For years, Wisconsin football has been anchored by a steady diet of power run plays and an elite defense.
A dominant runningback fuels the power runs, but what fuels the steady defense can vary from season to season, game to game.
With injuries limiting the depth at linebacker, the presumed anchor position for the defense was left open. Enter the versatile safeties D’Cota Dixon and Natrell Jamerson.
The experienced due showed out on Saturday in the game against Northwestern, leading the defense to a dominant performance and sealing the victory for Wisconsin.
“Really proud of the way the guys played and fought together and found a way to win. Obviously a big play, you know, guys like D’Cota [Dixon], that last play on the safety. There’s a lot of guys who put it out there,” head coach Paul Chryst said.
Dixon, who was a key player on last years team has continued to be a leader. Against Northwestern he had a career high 12 total tackles, 2.0 sacks and 1.5 tackles for loss as he ended the weekend earning National Defensive Player of the week honors.
Normally a defensive back will lead the way for a team by getting interceptions, disrupting the pass game. On Saturday, however, Dixon was truly a position-less player.
“I mean it’s great. Like you could him at D-Line, he could attack like he a D-lineman when he’s down there,” cornerback Derrick Tindal said. “Put him at linebacker and he like a linebacker when he is in there. He can field the run and you put him at safety and he can cover just as well.”
In fact Dixon is viewed as such a good blitzer by his teammates, that they willingly change to play calls to send him into the thick of it.

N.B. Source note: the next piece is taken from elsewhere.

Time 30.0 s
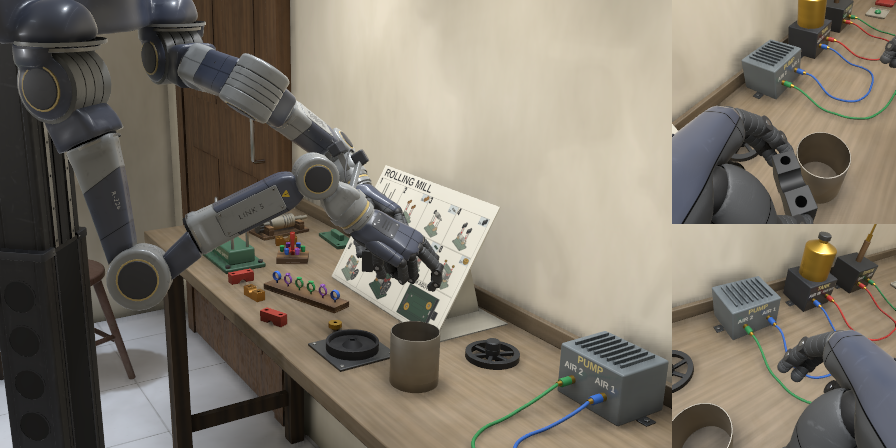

“It’s a very big impact to have him on defense and we can put him at different spots. And shoot, they’ll be sometimes when I have a blitz called for me and I’ll switch and tell D’Cota to go down and blitz and I’ll just cover. Cause that’s what D’Cota does,” Tindal said.
Dixon made those opportunities count on impactful ways. One of his sacks came on a third down. Overall, Wisconsin’s defense dominated third down allowing Northwestern to convert only three of their 15 chances.
On back to back plays in the first quarter, Dixon also made back to back open field tackles, one for a loss. The series of plays slowed an early drive by Northwestern who started with favorable field position. His most important play came in the final minutes of the game when he sacked Northwestern’s quarterback Clayton Thorson for a safety.
Dixon’s safety sealed the win for Wisconsin, but it would have never have happened without the play of his partner in crime.
On the play before the safety, Wisconsin punter Anthony Lotti boomed a punt close to the goal line. Jamerson, who also starts on special teams as a gunner, beat his defender and was able to get under Lotti’s punt. He downed it at the two yard line, setting up the dagger that was Dixon’s safety.
Plays that may go unremembered by the general fan, are plays that coaches will always remember.
“Natrell [Jamerson] brings so much to this team and has been doing it for a while now. Two years ago he was our special teams player of the year. What you appreciate from him is that now that he’s in a starting role, what he thinks about and how he approaches the special teams is every bit as important as it was when he was first breaking in, playing, and as you know, we’re going to need all the guys,” Chryst said.
“There are good examples of players like [Natrell] that will do anything for this team. And you get into games — we’re going to have a lot more close games — that we’re going to need plays such as that. Doesn’t matter how it comes, what unit it comes on, we’re going to need everyone.”
Special teams is perhaps the most important aspect of winning the field position battle. So often an after thought to most, Jamerson has continued to value its importance.
“It’s just the same as on offense or defense. Special teams, it controls the field so downing the punt right on the two yard line and then it lead to a safety so you gotta be good on special teams,” Jamerson said
With D’Cota disrupting the pass game by rushing the quarterback, Jamerson picked up the slack in the passing coverage, which has been spotty at times earlier in the season.
He would finish the game with two interceptions, one of which he busted to the endzone. Jamerson’s pick six proved crucial as Northwestern refused to go away in the fourth quarter. Not to let Dixon get all the spot light in the quarterback pressure department, Jamerson also added 1.0 sacks to his already stellar day.
“Aye man, he did his thing today. That’s my dawg,” Tindal said of his defensive backfield teammate.
Early into the season, the defensive backfield has been anything but steady. In the first two non-conference games they gave up huge chunk plays, letting lesser opponents stick around in games they had no business being in.
But they have bounced back every game, coming out in the second half with a presence that only veterans who have been there before can bring.
“Adversity’s going to hit and we have to respond. And that’s exactly what we did,” Jamerson said.